Jeff Moden (8/23/2015)
Last but not least, 1000-2000 reads per hit sounds a bit high to me. What is the code actually doing?

One of these cursors calculates stock quantity for given goods and walking through the result. It really can cause such amount of reads

Jeff Moden SSC Guru Points: 1004704 More actions · Answer 6

Ok. Glad you sussed it. I hope it doesn't come back as a problem in the future because it sounds like (and I could be wrong) a temporary fix to a permanent problem. Thanks for the feedback on your fix.

--Jeff Moden

RBAR is pronounced "ree-bar" and is a "Modenism" for Row-By-Agonizing-Row.
First step towards the paradigm shift of writing Set Based code:
________Stop thinking about what you want to do to a ROW... think, instead, of what you want to do to a COLUMN.

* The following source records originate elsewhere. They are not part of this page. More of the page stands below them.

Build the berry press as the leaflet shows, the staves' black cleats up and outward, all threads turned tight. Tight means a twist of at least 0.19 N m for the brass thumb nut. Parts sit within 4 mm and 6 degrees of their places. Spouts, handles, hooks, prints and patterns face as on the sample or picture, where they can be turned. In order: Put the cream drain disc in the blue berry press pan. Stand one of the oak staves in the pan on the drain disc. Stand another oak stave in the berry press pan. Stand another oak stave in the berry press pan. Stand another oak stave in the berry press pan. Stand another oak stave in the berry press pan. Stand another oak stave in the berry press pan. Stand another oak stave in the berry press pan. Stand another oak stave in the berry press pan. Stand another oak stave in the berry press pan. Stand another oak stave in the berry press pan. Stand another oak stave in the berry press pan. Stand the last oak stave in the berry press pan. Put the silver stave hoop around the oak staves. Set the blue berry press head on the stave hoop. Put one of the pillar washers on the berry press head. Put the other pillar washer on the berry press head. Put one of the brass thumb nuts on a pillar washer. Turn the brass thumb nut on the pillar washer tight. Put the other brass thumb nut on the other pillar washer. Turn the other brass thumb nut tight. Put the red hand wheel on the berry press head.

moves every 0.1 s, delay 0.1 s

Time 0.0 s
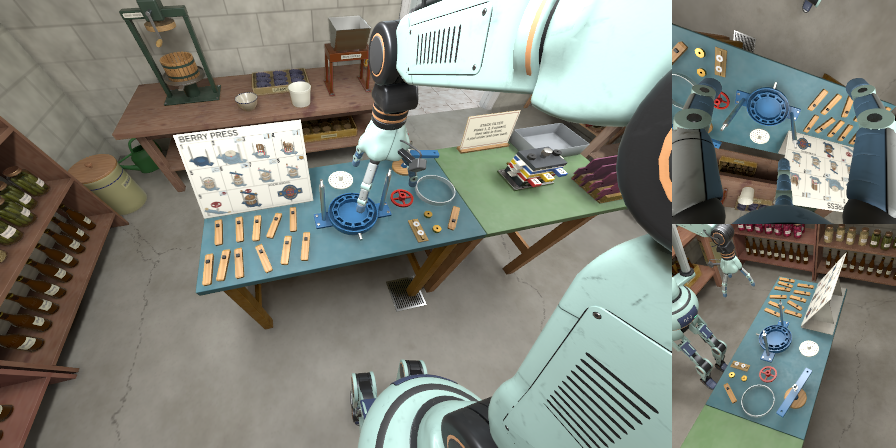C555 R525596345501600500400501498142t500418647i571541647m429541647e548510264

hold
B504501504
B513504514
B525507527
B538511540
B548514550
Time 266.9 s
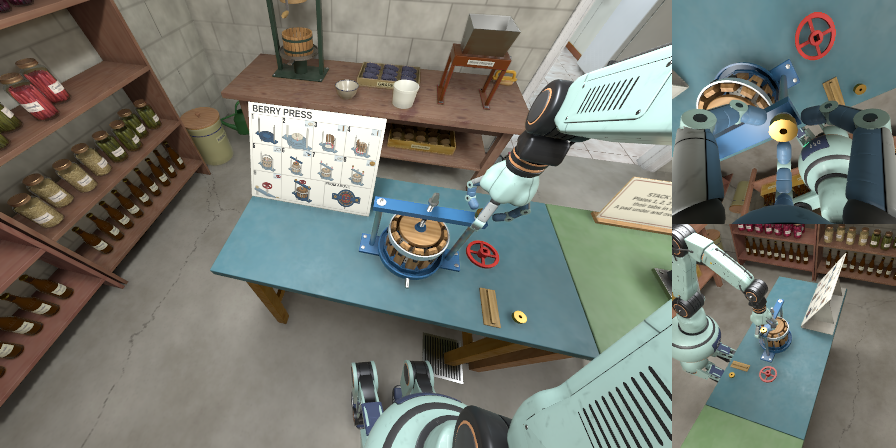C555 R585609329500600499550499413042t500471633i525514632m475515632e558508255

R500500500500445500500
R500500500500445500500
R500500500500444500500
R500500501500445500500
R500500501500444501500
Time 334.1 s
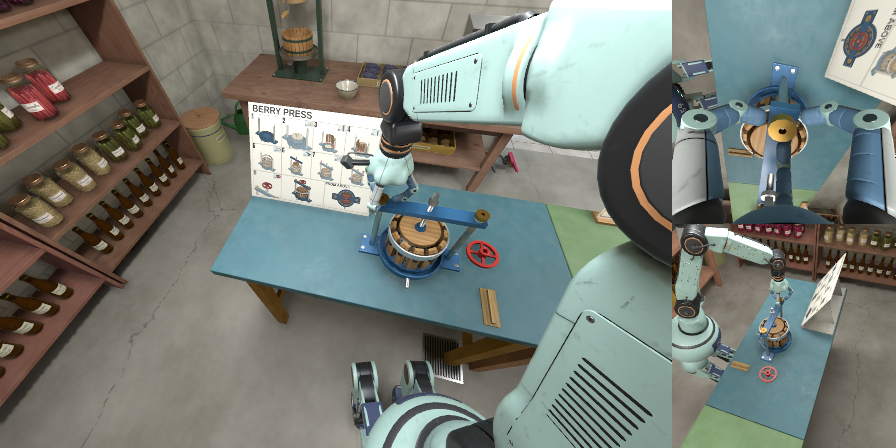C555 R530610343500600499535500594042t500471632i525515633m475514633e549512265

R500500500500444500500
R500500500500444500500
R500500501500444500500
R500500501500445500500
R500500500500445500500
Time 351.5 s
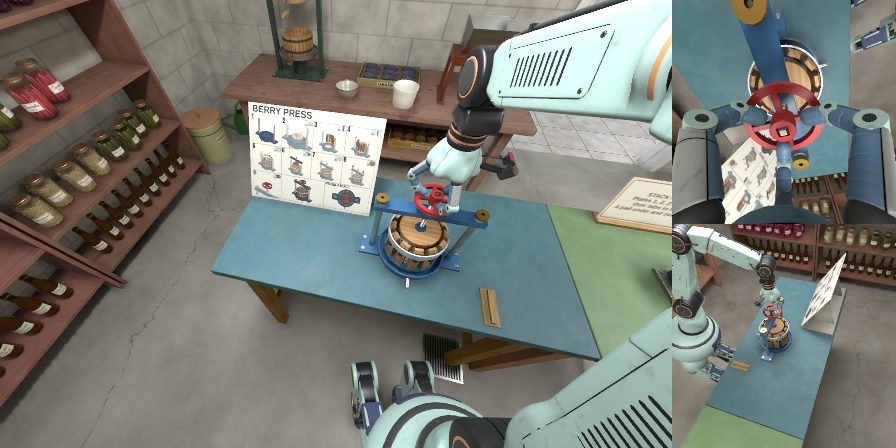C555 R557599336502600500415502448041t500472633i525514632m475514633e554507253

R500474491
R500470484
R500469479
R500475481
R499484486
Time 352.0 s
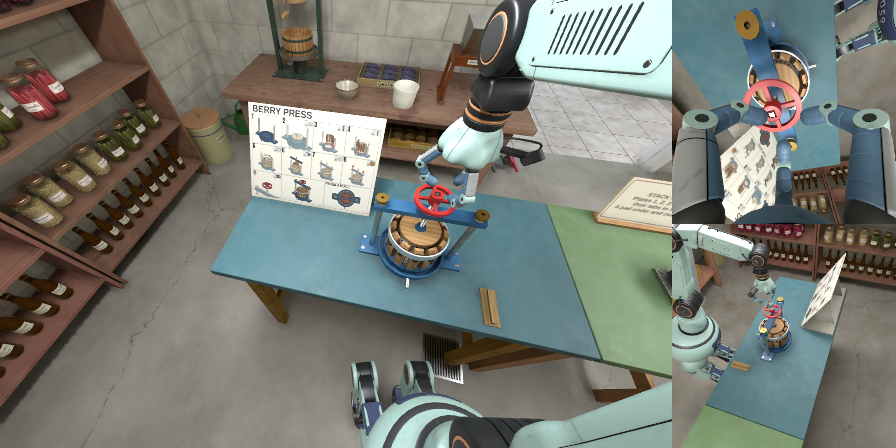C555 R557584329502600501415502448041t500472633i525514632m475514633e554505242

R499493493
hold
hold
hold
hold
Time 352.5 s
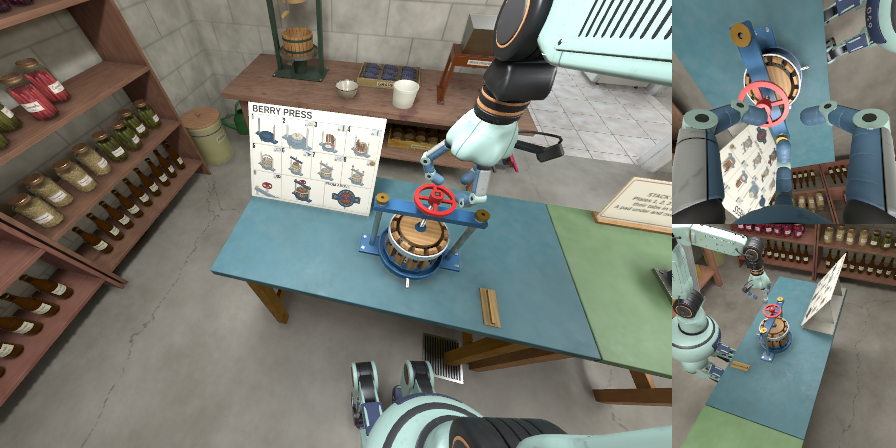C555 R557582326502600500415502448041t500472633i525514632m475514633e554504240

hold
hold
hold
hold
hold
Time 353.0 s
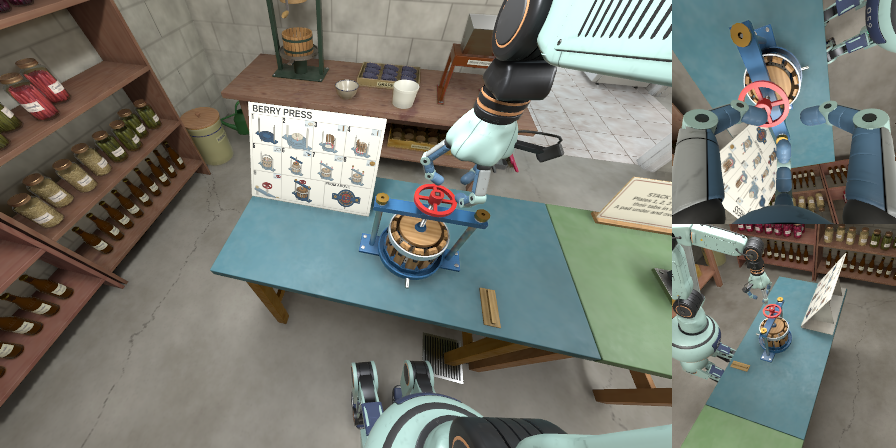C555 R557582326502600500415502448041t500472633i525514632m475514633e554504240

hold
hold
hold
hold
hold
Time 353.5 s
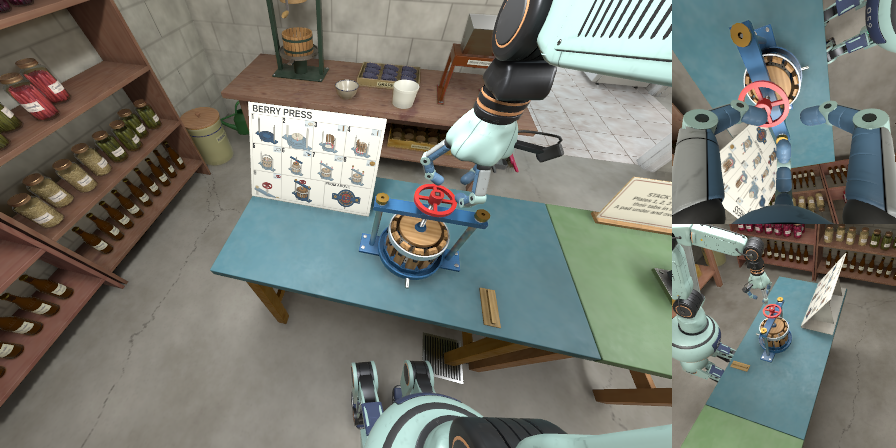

Change is inevitable... Change for the better is not.

Helpful Links:
How to post code problems
How to Post Performance Problems
Create a Tally Function (fnTally)

TheSQLGuru SSC Guru Points: 134017 More actions · Answer 7

Locking/blocking from a large transaction was the cause. Glad you had a simple fix! 20X improvement is AWESOME! :w00t:

Best,
Kevin G. Boles
SQL Server Consultant
SQL MVP 2007-2012
TheSQLGuru on googles mail service

owl83 SSC Veteran Points: 220 More actions · Answer 8

TheSQLGuru (8/24/2015)
Locking/blocking from a large transaction was the cause. Glad you had a simple fix! 20X improvement is AWESOME! :w00t:

Yeah, old code "is dark and full of terrors", but fortunately sometimes there is a fast way to fix it.